Title: Therapeutic Versus Preventative Use of Ginkgo biloba Extract (EGb 761) against Indomethacin-Induced Gastric Ulcer in Mice
Description:
The main bioactive constituents in the standardized Ginkgo biloba leaf extract (EGb 761) are the terpene lactones and flavonoid glycosides.
EGb 761’s antioxidant and anti-inflammatory properties have previously been demonstrated.
Indomethacin-induced gastric ulcers have a multifactorial etiology and represent a major restriction to its therapeutic utility.
The underlying ulcerogenic process involves oxidative and inflammatory biomolecular insults.
This study was performed to explore the curative and preventative benefits of EGb 761 in experimentally-induced ulcers.
To develop gastric ulcers in mice, indomethacin (40 mg/kg) was administered orally.
EGb 761 (200 mg/kg) was given by gavage for 7 days before (preventative) and after (therapeutic) indomethacin administration.
The histological alterations and macroscopic mucosal lesions were assessed.
In gastric tissue homogenates, malondialdehyde (MDA), reduced glutathione (GSH), nitric oxide (NO), and inflammatory cytokines were measured.
The expressions of cyclooxygenase-2 (COX-2), cytokines, and proliferating cell nuclear antigen (PCNA) in the stomach mucosa were also investigated.

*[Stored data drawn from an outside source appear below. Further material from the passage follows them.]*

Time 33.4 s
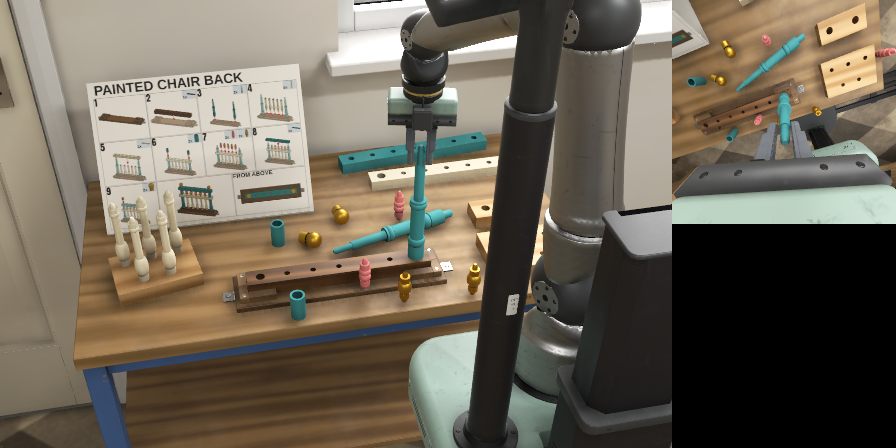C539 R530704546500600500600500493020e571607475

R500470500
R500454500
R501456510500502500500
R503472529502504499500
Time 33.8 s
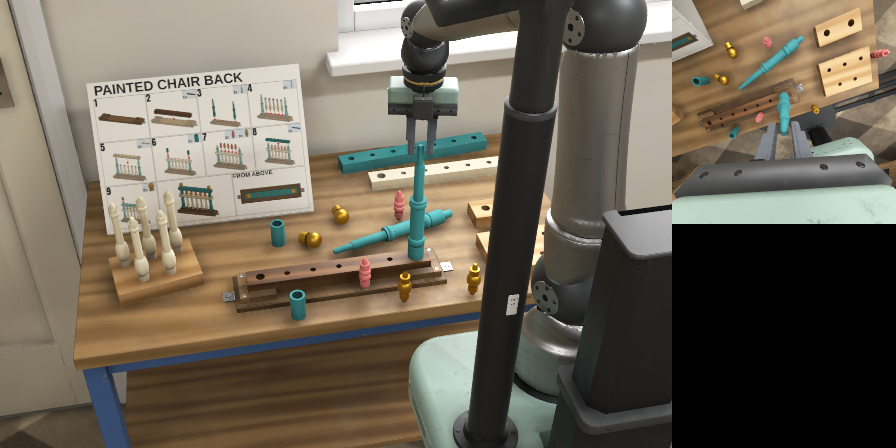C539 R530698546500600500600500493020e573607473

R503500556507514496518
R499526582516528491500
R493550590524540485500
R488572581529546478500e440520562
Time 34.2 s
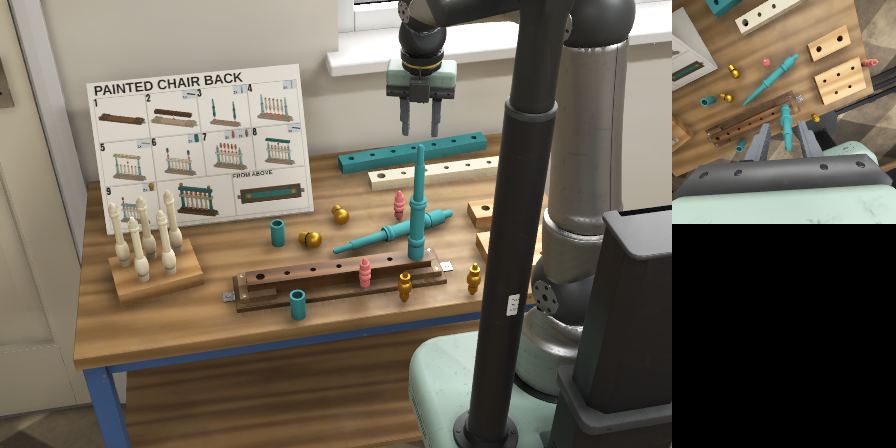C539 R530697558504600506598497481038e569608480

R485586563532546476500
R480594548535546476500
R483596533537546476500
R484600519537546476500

The ulcer index, histological alterations, gastric oxidants, and inflammatory biomarkers were all significantly increased by indomethacin.

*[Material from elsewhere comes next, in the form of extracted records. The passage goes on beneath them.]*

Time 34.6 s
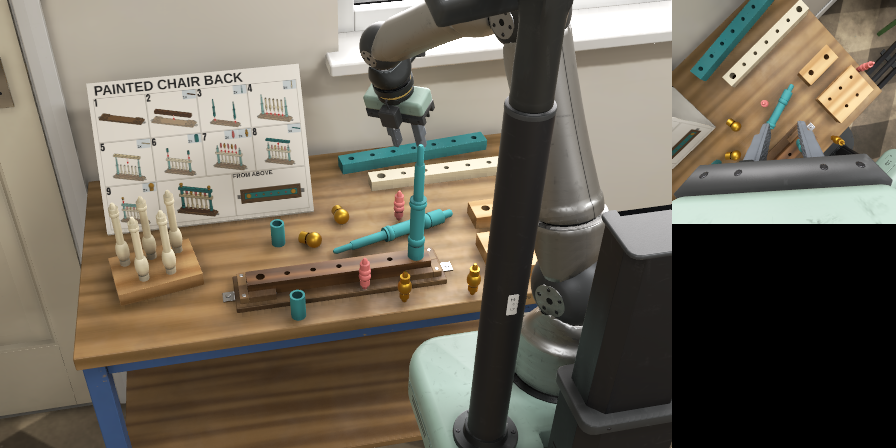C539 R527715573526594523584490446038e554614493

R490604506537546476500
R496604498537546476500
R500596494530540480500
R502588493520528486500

In stomach specimens, it increased COX-2 and PCNA expression.
EGb 761 treatments, both prophylactic and therapeutic, resulted in significant reductions in ulcer lesions, nitrosative and oxidative damage, and inflammatory markers, along with the lowering of COX-2 and PCNA expressions.
Furthermore, in the fight against stomach ulcers, EGb 761 treatment was found to be more efficient than prevention.